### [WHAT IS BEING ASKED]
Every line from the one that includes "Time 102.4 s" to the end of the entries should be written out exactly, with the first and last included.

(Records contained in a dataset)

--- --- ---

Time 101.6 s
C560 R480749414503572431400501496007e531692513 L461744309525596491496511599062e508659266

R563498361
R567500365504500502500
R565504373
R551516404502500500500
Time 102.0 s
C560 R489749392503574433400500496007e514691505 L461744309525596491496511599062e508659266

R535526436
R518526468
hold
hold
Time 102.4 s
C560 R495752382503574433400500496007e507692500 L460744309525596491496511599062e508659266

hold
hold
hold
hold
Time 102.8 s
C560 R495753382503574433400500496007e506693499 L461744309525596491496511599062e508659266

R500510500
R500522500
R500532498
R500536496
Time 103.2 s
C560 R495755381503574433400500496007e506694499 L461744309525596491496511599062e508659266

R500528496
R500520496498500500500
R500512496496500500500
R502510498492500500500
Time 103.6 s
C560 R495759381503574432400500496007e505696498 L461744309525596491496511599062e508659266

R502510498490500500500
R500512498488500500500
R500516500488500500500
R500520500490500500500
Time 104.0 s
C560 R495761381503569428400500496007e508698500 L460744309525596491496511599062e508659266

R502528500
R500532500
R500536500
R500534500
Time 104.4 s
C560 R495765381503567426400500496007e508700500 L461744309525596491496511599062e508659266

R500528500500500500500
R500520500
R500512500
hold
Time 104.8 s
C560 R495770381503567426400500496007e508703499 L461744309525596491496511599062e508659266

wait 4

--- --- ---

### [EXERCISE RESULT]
Time 102.4 s
C560 R495752382503574433400500496007e507692500 L460744309525596491496511599062e508659266

hold
hold
hold
hold
Time 102.8 s
C560 R495753382503574433400500496007e506693499 L461744309525596491496511599062e508659266

R500510500
R500522500
R500532498
R500536496
Time 103.2 s
C560 R495755381503574433400500496007e506694499 L461744309525596491496511599062e508659266

R500528496
R500520496498500500500
R500512496496500500500
R502510498492500500500
Time 103.6 s
C560 R495759381503574432400500496007e505696498 L461744309525596491496511599062e508659266

R502510498490500500500
R500512498488500500500
R500516500488500500500
R500520500490500500500
Time 104.0 s
C560 R495761381503569428400500496007e508698500 L460744309525596491496511599062e508659266

R502528500
R500532500
R500536500
R500534500
Time 104.4 s
C560 R495765381503567426400500496007e508700500 L461744309525596491496511599062e508659266

R500528500500500500500
R500520500
R500512500
hold
Time 104.8 s
C560 R495770381503567426400500496007e508703499 L461744309525596491496511599062e508659266

wait 4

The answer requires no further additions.